In the landscape of contemporary Hindi poetry, Vinod Kumar Shukla’s poem The Rose Grown in the Courtyard of Three Metres of Fragrance occupies an extraordinary place. At first glance, its images—a courtyard of fragrance, a rose on a collar—seem tender, even romantic. But these images quickly tighten into something sharper: a coat stitched from perfume, a transparent garment worn over an old, torn shirt. Shukla writes: “I cut three metres of fragrance / and prepared a coat for myself.” With this single magical gesture, he transforms an abstract sensation into a material object, and in doing so, exposes the economic and psychological crisis of the lower-middle class. The poem becomes a sociological narrative of late-capitalist cruelty, disguised as a surreal fable.
Shukla’s primary tool is magical realism, but not the lush variety found in García Márquez. Here, magic arises from deprivation. When the poet says, “Where there was no door / I opened that no-door / And I went inside that no-window and sat down,” absence itself becomes a physical space. Emptiness is turned into shelter. This is the magical realism of the poor: lack is not merely suffered; it is inhabited, repurposed, and even owned. The poem’s protagonist has only fifteen rupees for both a coat and a shirt. His fragrance coat is transparent, so everyone sees the old shirt beneath. He is, in his own words, “life’s strange clown”—forced to perform dignity while wearing invisibility.
This interplay between the humanisation of objects and the objectification of human sensations reaches its peak in one startling image: “There was someone else’s hand inside my pocket / I shook hands with that hand.” Here, surveillance and economic intrusion become a bodily experience. The hand is not his own; it belongs to the system. When he throws it out, his “lines of intellect and lines of fate” remain behind, hiding in a snake’s burrow. Destiny and thought detach from the person and wander freely. The capitalist system has not merely exploited his labour; it has stolen his future and his capacity to think.
The Brigadier Postman and the Official Lie
One of the poem’s most unforgettable characters is the Brigadier Postman. He rides a bicycle on one leg because “the bone in my leg had broken in that war / Which is yet to happen.” This is a magical inversion of time: the wound of a future catastrophe already inscribed on the present body. His nose is a fountain pen. He writes history not by seeing but by “smelling the air.” Surveillance and documentation merge into a single, terrifying act. And he delivers a patrol letter that says only “atra kushalam”—all is well here.
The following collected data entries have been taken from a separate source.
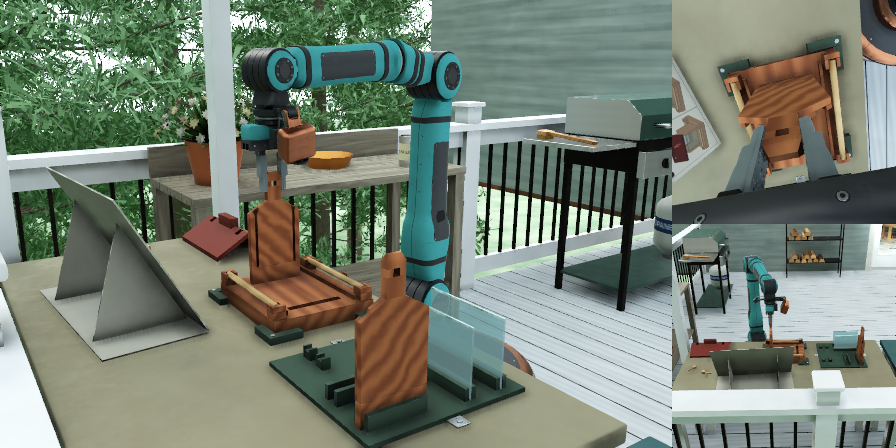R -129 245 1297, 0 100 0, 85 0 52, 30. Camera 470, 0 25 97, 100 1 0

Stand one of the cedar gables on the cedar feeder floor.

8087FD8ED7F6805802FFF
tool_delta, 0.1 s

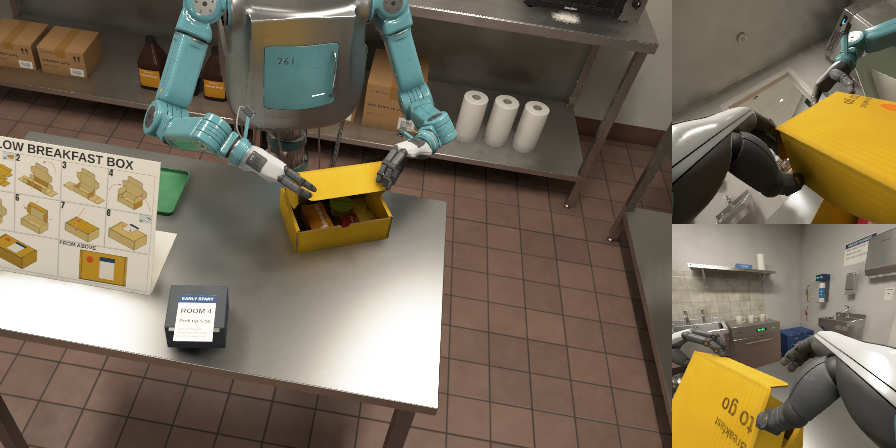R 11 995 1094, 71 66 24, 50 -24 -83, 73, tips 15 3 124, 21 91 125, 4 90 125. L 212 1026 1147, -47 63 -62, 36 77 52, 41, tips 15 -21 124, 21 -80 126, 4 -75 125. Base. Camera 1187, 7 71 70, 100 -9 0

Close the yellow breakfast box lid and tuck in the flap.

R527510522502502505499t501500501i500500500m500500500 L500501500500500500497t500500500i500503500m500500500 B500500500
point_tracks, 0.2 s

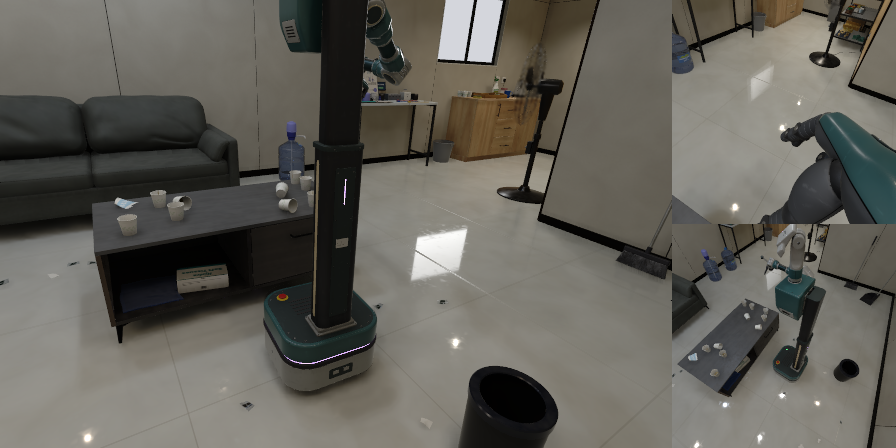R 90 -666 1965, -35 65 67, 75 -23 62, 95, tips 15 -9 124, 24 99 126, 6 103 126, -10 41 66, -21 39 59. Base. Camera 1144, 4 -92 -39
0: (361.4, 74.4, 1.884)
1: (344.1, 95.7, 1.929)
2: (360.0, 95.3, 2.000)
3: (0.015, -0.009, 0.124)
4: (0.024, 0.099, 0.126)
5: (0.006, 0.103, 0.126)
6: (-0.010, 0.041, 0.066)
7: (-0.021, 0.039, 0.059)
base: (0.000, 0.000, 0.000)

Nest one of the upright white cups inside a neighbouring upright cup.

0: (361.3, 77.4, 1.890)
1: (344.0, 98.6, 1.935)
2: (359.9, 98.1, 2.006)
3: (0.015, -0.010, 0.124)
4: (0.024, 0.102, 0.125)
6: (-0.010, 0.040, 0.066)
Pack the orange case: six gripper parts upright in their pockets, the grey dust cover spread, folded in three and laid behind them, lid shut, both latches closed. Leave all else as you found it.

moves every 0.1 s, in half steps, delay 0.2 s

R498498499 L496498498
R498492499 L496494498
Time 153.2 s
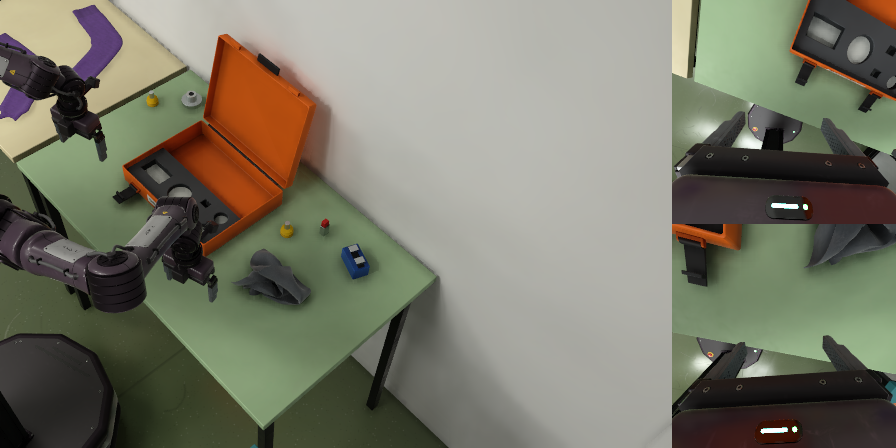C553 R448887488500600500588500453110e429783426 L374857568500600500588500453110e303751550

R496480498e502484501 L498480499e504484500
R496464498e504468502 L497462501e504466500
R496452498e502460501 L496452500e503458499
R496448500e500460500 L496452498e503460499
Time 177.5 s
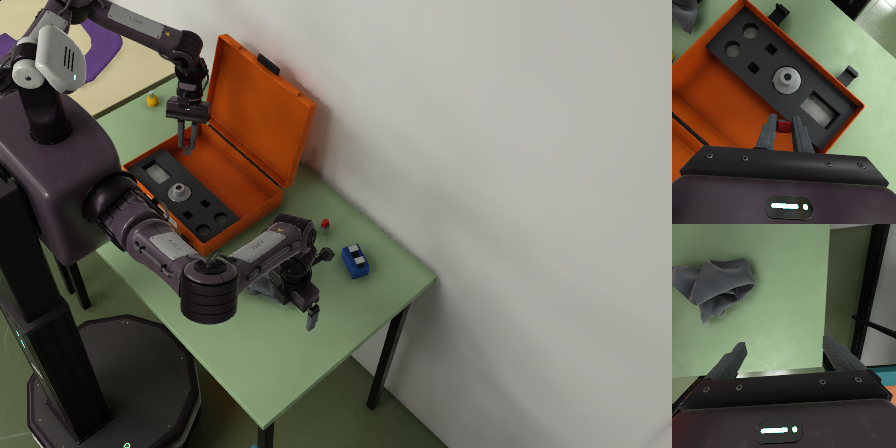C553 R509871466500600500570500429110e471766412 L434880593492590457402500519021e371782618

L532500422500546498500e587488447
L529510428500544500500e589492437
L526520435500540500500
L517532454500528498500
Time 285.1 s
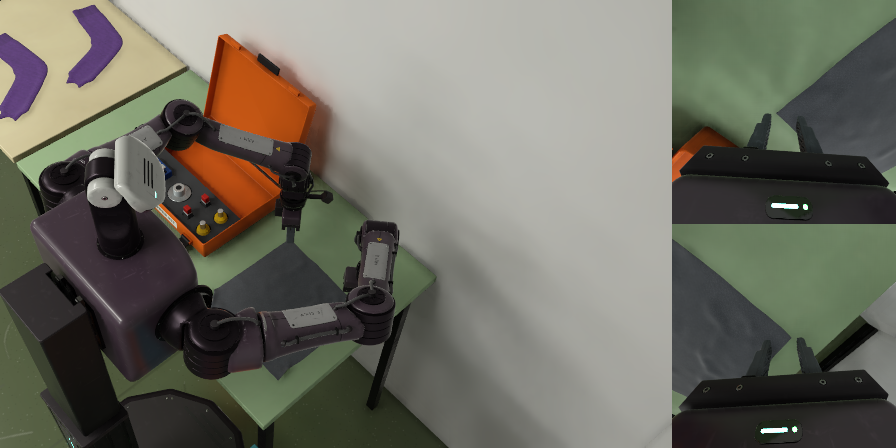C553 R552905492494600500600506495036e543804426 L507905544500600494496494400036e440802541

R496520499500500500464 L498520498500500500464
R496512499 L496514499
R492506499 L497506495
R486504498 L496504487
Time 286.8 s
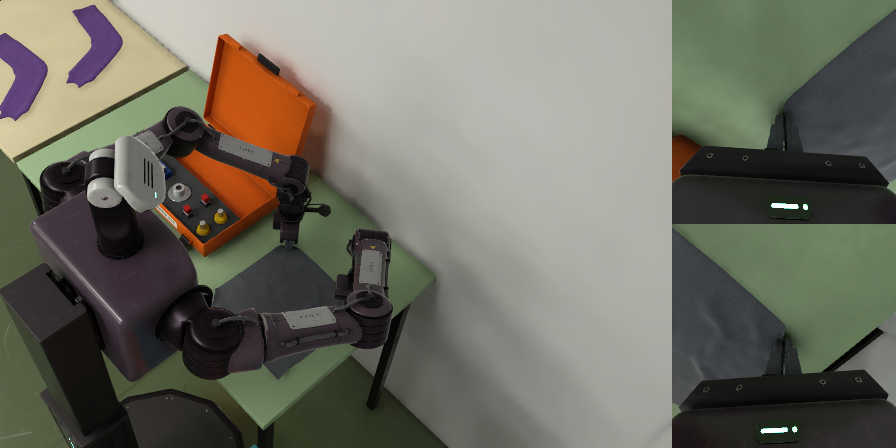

Shukla’s postman is the Indian cousin of Zbigniew Herbert’s reporter in “Report from the Besieged City.” Herbert writes: “The state of affairs here is normal / We merely keep an account of the shortages.” Both poets expose the same bureaucratic lie: that catastrophe is routine, that suffering is a footnote. Shukla’s postman is old, wounded, and mechanically cheerful. He carries not just letters but a “poor boy crushed between parcels” on his carrier—treated as an “example,” a case study, rather than a living human. The system’s communication is not connection but command; its news is not truth but a patrol order.
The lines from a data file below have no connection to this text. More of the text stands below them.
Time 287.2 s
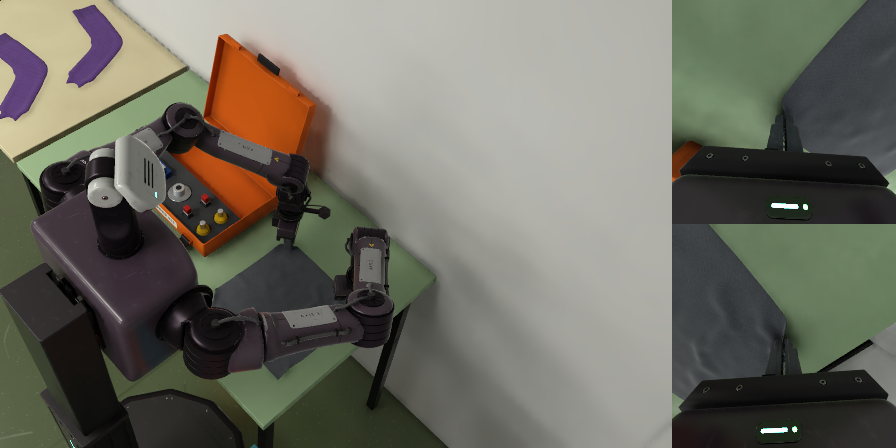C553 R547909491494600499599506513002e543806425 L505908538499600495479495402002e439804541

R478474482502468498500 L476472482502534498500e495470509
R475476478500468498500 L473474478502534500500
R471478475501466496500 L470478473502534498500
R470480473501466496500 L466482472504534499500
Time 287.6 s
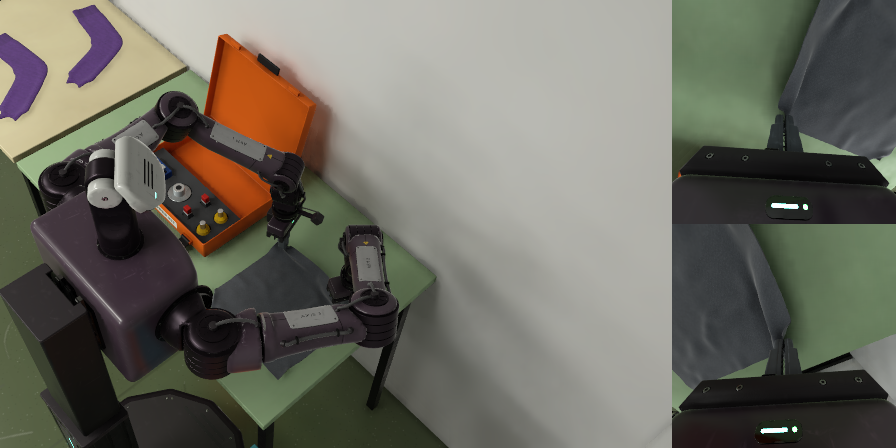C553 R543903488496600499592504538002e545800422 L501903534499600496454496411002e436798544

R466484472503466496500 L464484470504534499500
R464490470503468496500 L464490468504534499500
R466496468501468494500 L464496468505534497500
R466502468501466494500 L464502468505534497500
The Sahukar and the Attention Economy
The figure of the sahukar (moneylender) appears as a shape-shifting beast, “an owner of owners,” wearing the skins of dead crows with diamond buttons. He is capitalism in its most grotesque, feudal-modern hybrid form. He takes land and province in exchange for a hut without doors or windows. But Shukla also extends this cruelty into the digital present. The poem’s “Round Market” turns into a stadium. Spectators on high balconies watch a boy’s head bounce between hockey sticks like a goal. Loudspeakers announce: “He hasn’t died yet, try harder.”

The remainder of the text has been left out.